陈星不赞同,摇摇手指故作深沉,“生命会自己寻找出路。”
陈昀失语。
盯着陈星,紧接着移到两人刚才趴着的地方,又看回她。
“你故意的!”故意装作被抓住。
“啊?”陈星眼睛向上望,“餐厅的饭好了,我们去吃饭吧!”
“你故意的,”陈昀重复,“你又骗我!”
陈星气弱,“我没骗你……”
“身为船长,必须学会处理海上任何可能发生的意外,因为身系的不仅是自己的命,还有一船人的命。”
“当船驶出港口,能否带着她们平安归来,全部维系在船长一人身上。”
“你有勇气,冲劲,但还太稚嫩年轻,你需要学着处理这些事情。好了,不要皱眉,我知道你不喜欢听这些,我不说了。”
陈昀还在瞪她,气得厉害,她也不清楚自己为什么生气。
心脏像是被火在烧,又酸得厉害。
她努力挤出凶狠的样子,踏重步从陈星身旁走过,餐刀的存在都忘了。
陈星跟上她,“我可不是在逗你,紧急处理突发情况,也是船长的必修课之一,你要吃东西吗?”

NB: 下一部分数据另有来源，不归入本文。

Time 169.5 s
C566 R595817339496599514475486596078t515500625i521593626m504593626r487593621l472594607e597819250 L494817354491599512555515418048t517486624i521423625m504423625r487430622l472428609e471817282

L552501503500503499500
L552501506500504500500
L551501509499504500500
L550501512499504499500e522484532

“或者,船就要停靠在七星岛了,你想下去买一些东西?你喜欢什么?”
咚咚的脚步声已经踩到二楼,多米垂着尾巴低着头,眼珠子移到上方观察。
“吃得?玩得?弓弩,枪械,娃娃,裙子,冷兵器?”
陈星努力思索,“蛋糕,蛋糕怎么样?你想吃蛋糕吗?”
“十五层的蛋糕。”她双手划出一个高大的圆。
而陈昀已经停在船长室前,握着拳头深吸一口气,转过身压着嗓子,“我讨厌你!”
她开门进去,门重重关上,连多米都来不及进去。
陈星挠挠头,看向多米,“我又被讨厌了。”
多米愁眉苦脸地蹲在那里,尾巴落在地面,那样子像是在说,瞧瞧你,把我也给连累了。